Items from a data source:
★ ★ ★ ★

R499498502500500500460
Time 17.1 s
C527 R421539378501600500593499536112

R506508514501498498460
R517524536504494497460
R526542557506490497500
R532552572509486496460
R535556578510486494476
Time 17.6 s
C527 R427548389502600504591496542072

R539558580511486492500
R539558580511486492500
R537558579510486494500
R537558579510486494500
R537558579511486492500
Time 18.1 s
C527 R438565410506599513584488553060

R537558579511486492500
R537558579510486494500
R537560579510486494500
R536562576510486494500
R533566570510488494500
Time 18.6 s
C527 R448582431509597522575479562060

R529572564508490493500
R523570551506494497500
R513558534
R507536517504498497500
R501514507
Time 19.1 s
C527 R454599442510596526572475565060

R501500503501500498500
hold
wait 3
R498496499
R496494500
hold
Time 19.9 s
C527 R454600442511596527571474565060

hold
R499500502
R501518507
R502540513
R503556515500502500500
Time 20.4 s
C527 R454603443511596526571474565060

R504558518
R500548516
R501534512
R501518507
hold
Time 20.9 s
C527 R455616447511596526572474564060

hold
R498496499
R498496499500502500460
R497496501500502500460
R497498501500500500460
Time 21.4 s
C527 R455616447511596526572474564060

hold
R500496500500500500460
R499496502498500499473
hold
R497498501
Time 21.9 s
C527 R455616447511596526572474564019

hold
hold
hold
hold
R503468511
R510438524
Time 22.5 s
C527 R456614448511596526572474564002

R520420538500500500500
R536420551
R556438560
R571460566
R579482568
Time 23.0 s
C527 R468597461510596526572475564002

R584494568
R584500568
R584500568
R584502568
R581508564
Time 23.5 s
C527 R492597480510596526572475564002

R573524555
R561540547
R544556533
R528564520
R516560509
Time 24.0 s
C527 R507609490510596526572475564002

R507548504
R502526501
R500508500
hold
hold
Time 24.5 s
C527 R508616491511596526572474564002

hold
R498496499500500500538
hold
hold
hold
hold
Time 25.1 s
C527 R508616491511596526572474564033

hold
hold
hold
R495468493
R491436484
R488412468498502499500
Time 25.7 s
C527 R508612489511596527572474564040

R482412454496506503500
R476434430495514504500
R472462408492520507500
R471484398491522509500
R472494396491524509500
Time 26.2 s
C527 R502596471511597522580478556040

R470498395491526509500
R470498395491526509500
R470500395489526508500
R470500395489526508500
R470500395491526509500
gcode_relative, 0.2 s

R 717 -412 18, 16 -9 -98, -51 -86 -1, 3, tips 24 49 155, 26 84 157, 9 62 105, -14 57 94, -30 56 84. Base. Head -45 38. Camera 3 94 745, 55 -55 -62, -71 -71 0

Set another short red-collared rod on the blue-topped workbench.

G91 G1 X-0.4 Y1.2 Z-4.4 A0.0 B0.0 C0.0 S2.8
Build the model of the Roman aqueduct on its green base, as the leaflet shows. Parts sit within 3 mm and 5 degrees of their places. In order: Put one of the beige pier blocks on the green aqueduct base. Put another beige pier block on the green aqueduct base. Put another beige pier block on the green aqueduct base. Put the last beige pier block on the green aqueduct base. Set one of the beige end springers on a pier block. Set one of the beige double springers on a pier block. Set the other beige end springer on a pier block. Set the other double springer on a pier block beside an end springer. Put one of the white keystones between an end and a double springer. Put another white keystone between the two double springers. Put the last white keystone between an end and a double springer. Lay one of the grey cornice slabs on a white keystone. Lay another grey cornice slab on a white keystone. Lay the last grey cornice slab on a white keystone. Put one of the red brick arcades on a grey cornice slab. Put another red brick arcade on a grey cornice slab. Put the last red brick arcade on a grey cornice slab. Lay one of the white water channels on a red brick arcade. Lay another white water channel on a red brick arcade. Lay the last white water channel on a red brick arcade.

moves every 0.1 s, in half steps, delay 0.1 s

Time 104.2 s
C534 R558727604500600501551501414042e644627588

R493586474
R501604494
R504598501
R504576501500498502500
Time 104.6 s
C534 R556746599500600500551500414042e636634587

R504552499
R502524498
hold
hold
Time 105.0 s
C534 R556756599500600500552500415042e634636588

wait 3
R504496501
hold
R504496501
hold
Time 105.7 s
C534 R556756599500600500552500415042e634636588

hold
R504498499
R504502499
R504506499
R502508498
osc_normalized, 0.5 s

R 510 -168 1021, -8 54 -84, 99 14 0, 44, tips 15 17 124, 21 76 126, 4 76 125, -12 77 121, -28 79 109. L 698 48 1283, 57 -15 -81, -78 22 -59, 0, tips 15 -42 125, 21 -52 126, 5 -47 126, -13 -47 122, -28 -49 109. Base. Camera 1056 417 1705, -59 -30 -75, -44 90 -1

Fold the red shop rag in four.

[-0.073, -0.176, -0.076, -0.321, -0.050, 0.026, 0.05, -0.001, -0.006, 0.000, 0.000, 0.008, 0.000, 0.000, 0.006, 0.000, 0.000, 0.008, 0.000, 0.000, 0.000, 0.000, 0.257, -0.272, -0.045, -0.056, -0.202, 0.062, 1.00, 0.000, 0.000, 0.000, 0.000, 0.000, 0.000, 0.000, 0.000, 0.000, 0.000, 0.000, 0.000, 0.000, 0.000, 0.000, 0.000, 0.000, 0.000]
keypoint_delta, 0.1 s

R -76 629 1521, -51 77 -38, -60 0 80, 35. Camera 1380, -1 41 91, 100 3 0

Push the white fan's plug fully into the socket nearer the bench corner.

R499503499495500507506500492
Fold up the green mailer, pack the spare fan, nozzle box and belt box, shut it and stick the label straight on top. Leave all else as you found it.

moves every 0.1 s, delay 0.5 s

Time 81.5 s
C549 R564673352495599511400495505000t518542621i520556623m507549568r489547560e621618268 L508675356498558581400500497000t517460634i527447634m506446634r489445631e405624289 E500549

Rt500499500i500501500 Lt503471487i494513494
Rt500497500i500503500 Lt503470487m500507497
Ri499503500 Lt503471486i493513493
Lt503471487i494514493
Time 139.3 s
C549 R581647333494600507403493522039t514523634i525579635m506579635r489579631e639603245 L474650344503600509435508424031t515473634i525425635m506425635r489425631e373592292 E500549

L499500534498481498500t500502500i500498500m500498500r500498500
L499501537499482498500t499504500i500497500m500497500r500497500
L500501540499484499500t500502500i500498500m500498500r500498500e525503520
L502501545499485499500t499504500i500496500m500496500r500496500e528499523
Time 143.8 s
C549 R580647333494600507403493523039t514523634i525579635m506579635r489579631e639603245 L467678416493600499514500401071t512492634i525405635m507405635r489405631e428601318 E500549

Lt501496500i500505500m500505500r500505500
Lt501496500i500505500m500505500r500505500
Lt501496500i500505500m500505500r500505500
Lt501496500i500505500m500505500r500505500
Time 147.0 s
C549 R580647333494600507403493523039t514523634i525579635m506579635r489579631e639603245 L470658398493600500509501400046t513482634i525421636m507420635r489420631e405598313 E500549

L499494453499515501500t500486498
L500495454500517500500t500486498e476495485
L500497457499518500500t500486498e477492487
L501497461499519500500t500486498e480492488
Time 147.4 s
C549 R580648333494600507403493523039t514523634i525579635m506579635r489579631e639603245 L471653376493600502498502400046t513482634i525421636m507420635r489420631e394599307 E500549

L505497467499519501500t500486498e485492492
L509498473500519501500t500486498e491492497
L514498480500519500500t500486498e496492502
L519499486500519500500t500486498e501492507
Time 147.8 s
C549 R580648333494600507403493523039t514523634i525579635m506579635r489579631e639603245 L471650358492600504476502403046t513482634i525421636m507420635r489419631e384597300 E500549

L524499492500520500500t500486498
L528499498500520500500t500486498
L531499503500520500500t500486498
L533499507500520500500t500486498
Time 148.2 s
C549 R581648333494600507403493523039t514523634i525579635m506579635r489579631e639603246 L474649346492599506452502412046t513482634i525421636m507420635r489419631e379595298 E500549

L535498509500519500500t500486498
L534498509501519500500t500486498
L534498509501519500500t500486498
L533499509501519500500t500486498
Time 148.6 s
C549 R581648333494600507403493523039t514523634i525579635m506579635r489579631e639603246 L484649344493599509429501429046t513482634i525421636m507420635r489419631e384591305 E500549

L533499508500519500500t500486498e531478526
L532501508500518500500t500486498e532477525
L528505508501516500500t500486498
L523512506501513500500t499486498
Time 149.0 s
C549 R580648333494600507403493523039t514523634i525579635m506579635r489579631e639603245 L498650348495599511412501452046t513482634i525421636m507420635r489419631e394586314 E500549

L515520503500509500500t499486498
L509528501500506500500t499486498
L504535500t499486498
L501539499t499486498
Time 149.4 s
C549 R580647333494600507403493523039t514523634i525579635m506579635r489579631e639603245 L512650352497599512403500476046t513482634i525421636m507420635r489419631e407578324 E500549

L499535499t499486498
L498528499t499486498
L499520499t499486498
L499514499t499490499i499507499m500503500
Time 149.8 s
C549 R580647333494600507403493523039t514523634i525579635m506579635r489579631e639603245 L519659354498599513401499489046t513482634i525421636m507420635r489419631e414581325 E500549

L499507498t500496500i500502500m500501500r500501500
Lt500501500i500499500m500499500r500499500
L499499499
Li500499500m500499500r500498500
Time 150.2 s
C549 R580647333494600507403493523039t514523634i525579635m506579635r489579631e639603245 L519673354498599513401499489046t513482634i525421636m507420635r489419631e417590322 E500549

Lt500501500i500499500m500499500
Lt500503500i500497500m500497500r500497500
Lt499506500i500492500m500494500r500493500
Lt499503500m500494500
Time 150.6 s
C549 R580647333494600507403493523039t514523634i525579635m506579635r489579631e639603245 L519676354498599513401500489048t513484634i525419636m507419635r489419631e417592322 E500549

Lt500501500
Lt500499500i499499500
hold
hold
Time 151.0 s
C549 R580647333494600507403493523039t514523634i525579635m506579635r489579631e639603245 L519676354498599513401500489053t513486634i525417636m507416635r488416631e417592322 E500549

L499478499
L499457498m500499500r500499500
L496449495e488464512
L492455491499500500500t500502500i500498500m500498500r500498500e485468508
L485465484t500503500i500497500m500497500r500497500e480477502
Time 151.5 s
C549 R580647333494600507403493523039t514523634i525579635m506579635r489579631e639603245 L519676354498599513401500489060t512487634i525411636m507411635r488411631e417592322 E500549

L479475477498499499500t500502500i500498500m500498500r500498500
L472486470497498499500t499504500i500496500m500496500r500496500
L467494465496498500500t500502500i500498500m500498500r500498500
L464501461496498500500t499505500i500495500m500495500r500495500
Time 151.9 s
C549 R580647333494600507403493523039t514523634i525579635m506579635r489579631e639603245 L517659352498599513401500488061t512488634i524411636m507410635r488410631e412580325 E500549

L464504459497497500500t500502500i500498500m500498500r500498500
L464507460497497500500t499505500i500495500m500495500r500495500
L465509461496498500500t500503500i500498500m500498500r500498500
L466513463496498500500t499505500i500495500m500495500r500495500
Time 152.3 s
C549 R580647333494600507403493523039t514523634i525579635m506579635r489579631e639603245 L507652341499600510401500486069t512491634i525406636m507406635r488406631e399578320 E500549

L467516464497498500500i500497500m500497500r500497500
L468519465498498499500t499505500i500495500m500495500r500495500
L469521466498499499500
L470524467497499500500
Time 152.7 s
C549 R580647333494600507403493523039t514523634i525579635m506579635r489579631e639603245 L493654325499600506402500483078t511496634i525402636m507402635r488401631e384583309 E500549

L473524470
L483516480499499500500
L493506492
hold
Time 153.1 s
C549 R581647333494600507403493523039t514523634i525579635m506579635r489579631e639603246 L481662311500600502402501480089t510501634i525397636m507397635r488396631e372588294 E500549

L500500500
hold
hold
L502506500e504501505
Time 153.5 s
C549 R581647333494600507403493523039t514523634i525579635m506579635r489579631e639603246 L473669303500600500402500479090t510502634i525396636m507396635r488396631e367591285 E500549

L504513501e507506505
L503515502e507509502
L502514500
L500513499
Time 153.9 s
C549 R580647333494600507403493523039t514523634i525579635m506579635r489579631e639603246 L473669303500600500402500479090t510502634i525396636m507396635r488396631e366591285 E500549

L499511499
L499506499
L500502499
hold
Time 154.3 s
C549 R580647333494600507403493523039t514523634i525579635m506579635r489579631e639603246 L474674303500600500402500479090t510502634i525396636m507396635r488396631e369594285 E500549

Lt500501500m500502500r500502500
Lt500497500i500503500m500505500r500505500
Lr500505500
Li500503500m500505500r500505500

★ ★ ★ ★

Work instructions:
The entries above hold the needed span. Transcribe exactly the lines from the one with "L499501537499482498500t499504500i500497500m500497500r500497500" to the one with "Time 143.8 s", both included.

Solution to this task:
L499501537499482498500t499504500i500497500m500497500r500497500
L500501540499484499500t500502500i500498500m500498500r500498500e525503520
L502501545499485499500t499504500i500496500m500496500r500496500e528499523
Time 143.8 s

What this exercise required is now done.